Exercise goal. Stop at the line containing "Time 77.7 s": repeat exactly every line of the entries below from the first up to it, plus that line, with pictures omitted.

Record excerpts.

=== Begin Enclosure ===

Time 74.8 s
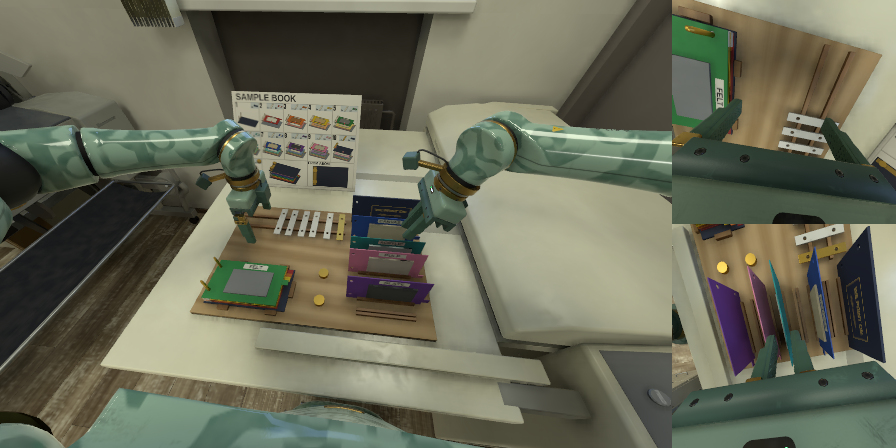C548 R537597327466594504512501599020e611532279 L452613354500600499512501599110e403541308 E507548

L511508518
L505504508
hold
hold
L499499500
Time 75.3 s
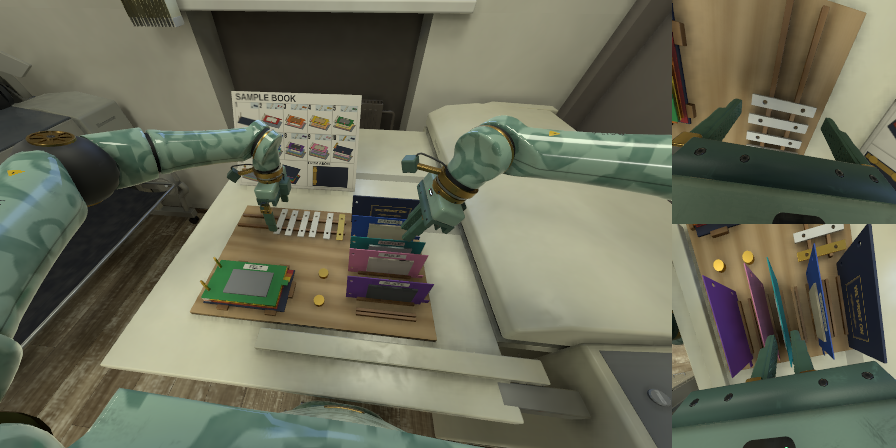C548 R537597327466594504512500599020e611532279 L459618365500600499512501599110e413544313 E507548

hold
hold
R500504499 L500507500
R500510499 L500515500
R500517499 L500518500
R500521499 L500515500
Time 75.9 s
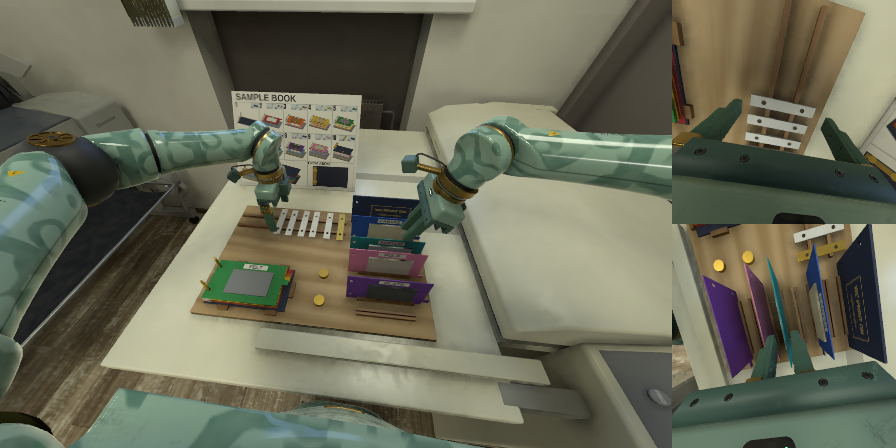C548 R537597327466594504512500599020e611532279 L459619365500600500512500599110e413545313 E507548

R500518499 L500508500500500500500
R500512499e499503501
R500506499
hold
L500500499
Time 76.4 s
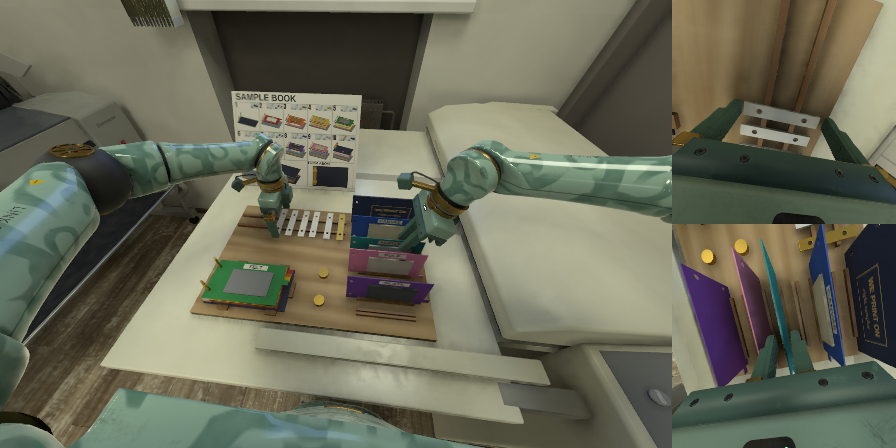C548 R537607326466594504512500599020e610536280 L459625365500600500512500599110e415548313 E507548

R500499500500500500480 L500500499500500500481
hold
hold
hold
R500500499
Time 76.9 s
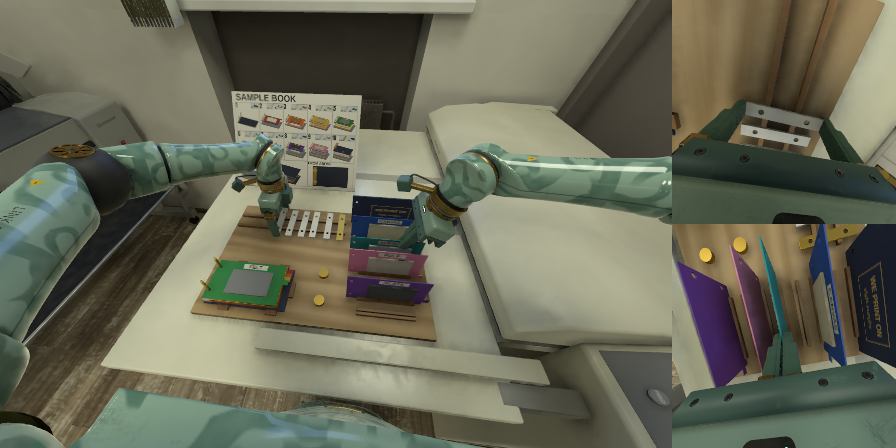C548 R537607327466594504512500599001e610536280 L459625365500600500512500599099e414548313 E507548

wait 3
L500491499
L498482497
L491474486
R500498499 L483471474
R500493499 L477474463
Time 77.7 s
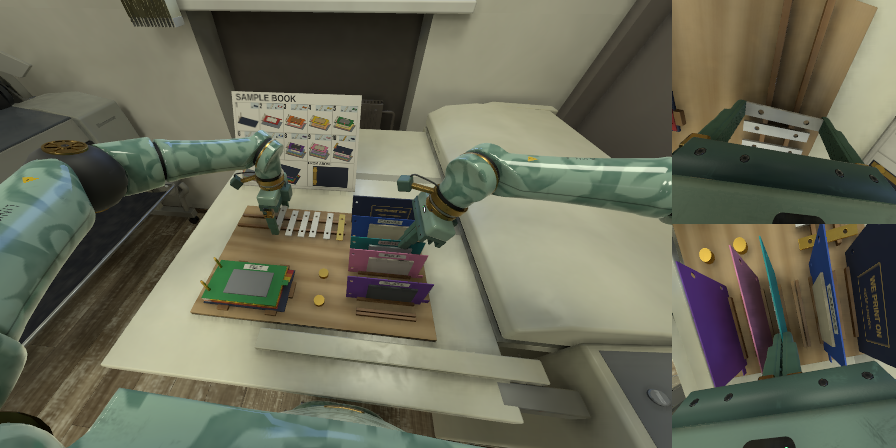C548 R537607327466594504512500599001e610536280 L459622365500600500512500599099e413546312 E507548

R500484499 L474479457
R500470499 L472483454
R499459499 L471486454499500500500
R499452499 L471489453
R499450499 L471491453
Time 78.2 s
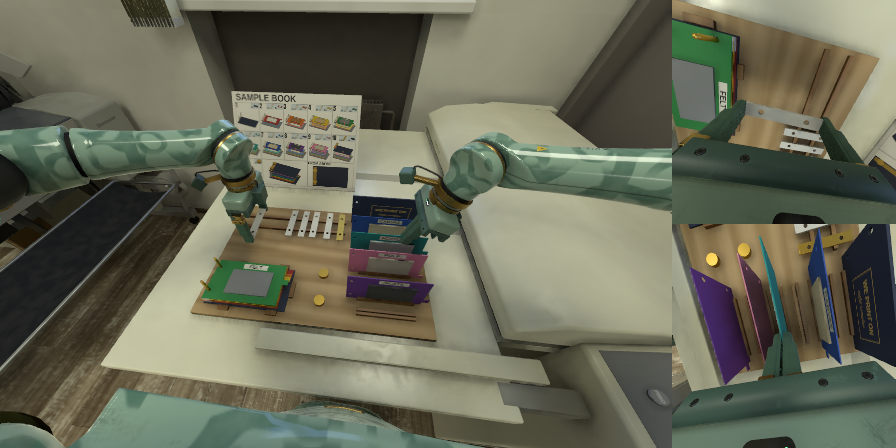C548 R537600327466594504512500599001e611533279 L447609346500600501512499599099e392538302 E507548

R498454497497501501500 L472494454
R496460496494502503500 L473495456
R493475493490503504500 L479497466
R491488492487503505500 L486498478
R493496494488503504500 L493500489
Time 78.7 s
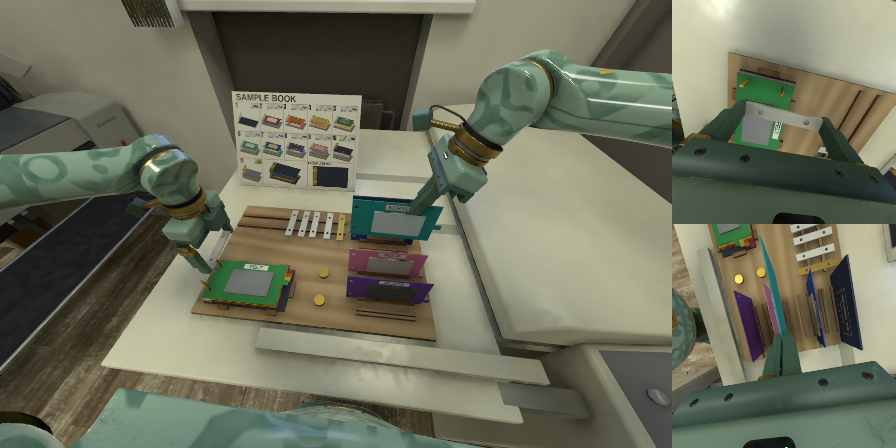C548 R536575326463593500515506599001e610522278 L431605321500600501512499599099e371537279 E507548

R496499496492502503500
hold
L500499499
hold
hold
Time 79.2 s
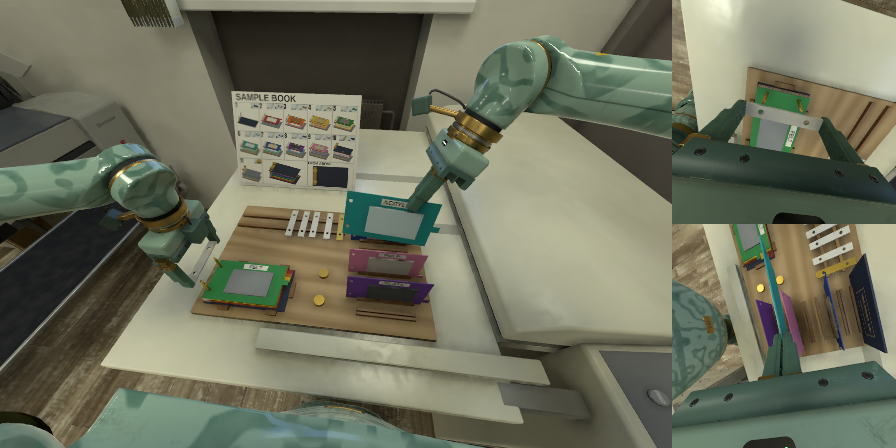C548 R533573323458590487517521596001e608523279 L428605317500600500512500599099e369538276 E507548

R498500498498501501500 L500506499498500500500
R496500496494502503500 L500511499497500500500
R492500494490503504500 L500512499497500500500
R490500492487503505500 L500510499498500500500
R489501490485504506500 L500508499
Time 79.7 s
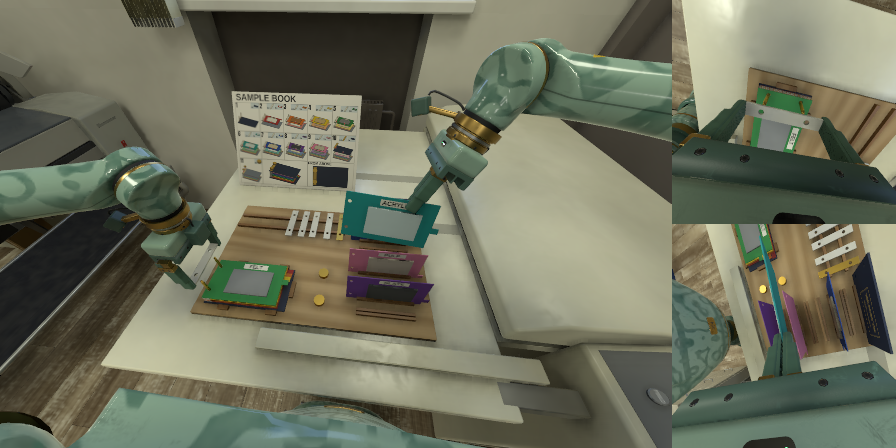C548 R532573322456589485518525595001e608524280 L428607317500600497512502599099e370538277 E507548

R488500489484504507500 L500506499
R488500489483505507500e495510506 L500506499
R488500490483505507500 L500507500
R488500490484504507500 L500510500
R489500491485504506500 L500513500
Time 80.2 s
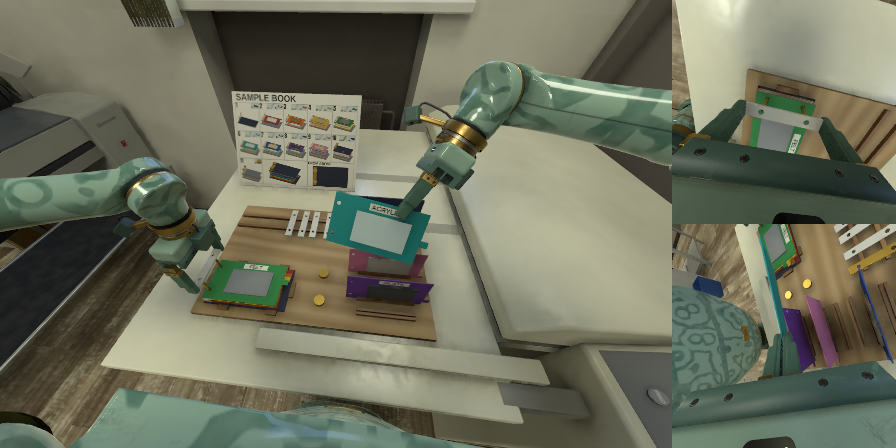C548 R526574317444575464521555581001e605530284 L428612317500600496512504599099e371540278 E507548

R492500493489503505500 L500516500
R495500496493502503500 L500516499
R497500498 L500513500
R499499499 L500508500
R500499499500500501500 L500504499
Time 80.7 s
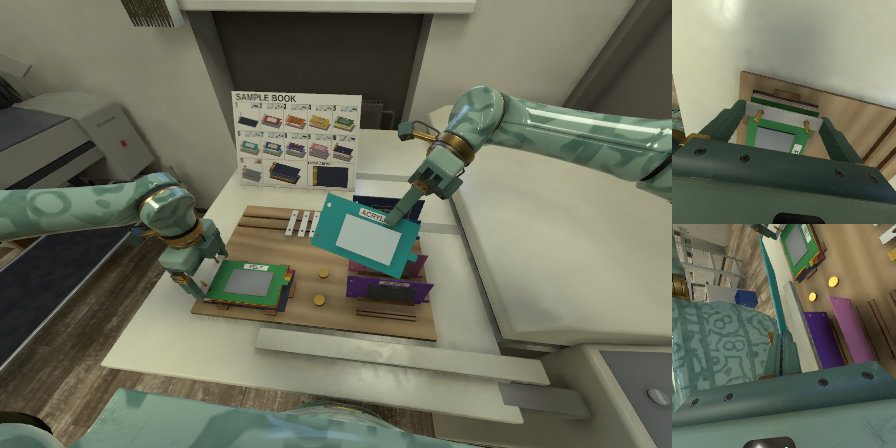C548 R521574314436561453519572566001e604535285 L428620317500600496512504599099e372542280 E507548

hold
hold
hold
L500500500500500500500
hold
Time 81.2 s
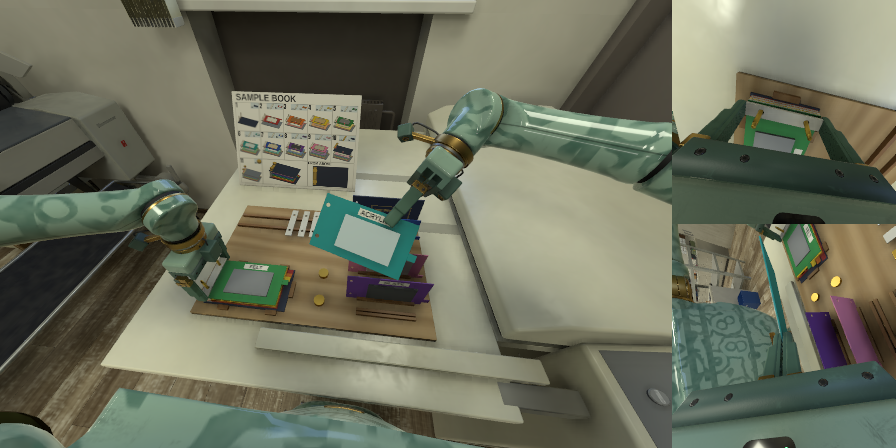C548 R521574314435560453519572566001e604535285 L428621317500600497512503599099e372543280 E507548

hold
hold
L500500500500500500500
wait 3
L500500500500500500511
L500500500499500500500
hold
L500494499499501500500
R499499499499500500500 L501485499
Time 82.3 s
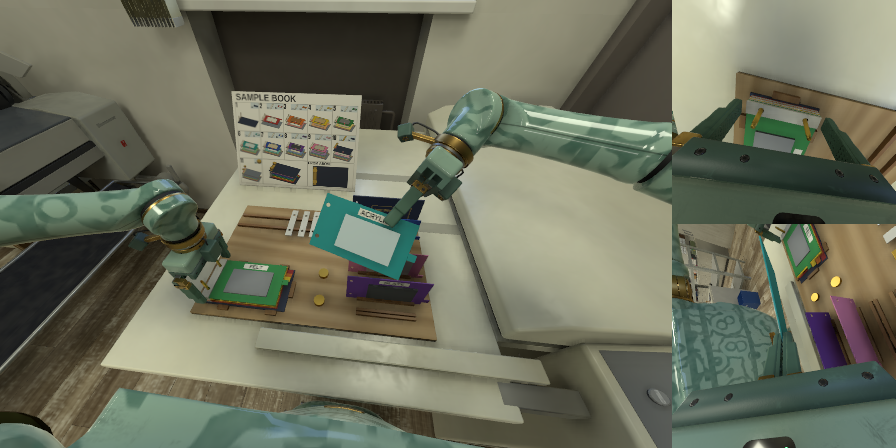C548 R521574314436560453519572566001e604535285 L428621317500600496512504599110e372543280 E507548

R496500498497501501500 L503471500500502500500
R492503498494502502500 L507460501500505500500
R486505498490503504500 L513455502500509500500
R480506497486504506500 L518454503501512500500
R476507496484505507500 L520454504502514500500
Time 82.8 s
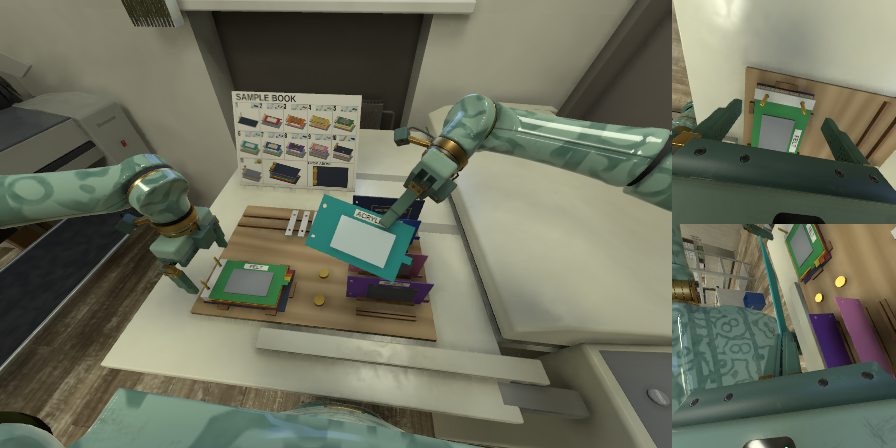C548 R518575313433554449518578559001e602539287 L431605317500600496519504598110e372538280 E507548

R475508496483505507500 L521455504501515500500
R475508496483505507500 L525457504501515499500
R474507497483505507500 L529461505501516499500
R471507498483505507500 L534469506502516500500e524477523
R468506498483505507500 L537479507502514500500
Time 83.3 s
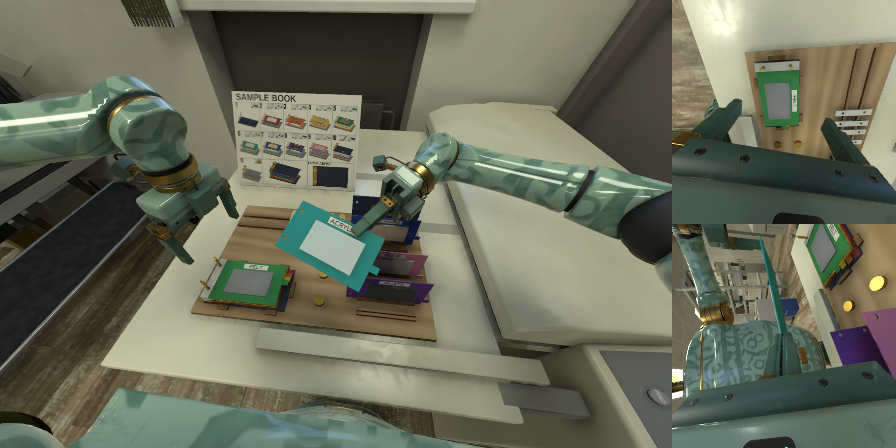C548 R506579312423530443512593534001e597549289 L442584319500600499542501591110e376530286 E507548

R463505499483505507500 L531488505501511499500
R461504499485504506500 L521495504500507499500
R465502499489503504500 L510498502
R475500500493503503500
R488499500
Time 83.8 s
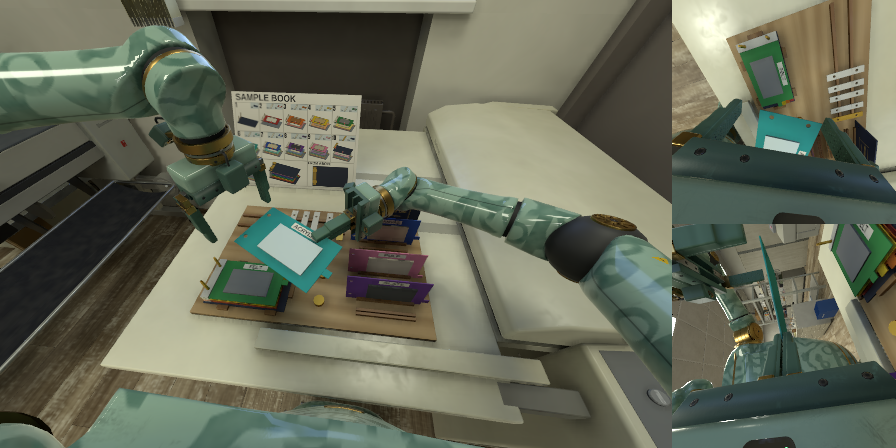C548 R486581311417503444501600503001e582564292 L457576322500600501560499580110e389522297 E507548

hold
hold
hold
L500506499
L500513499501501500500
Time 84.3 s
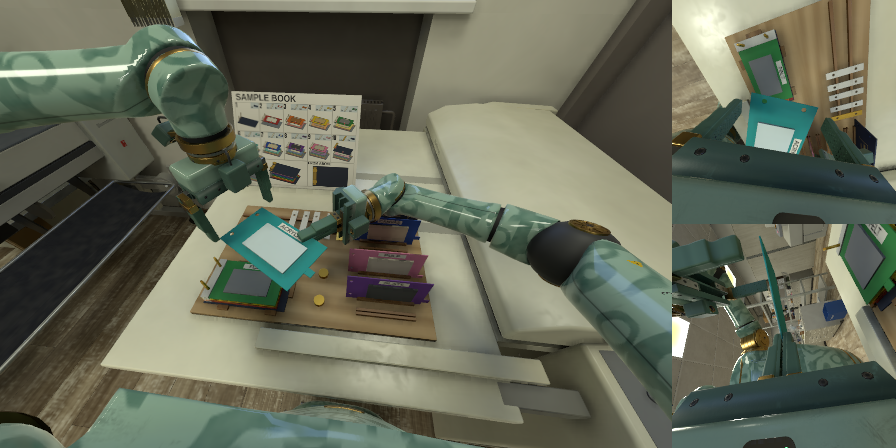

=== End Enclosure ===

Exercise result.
Time 74.8 s
C548 R537597327466594504512501599020e611532279 L452613354500600499512501599110e403541308 E507548

L511508518
L505504508
hold
hold
L499499500
Time 75.3 s
C548 R537597327466594504512500599020e611532279 L459618365500600499512501599110e413544313 E507548

hold
hold
R500504499 L500507500
R500510499 L500515500
R500517499 L500518500
R500521499 L500515500
Time 75.9 s
C548 R537597327466594504512500599020e611532279 L459619365500600500512500599110e413545313 E507548

R500518499 L500508500500500500500
R500512499e499503501
R500506499
hold
L500500499
Time 76.4 s
C548 R537607326466594504512500599020e610536280 L459625365500600500512500599110e415548313 E507548

R500499500500500500480 L500500499500500500481
hold
hold
hold
R500500499
Time 76.9 s
C548 R537607327466594504512500599001e610536280 L459625365500600500512500599099e414548313 E507548

wait 3
L500491499
L498482497
L491474486
R500498499 L483471474
R500493499 L477474463
Time 77.7 s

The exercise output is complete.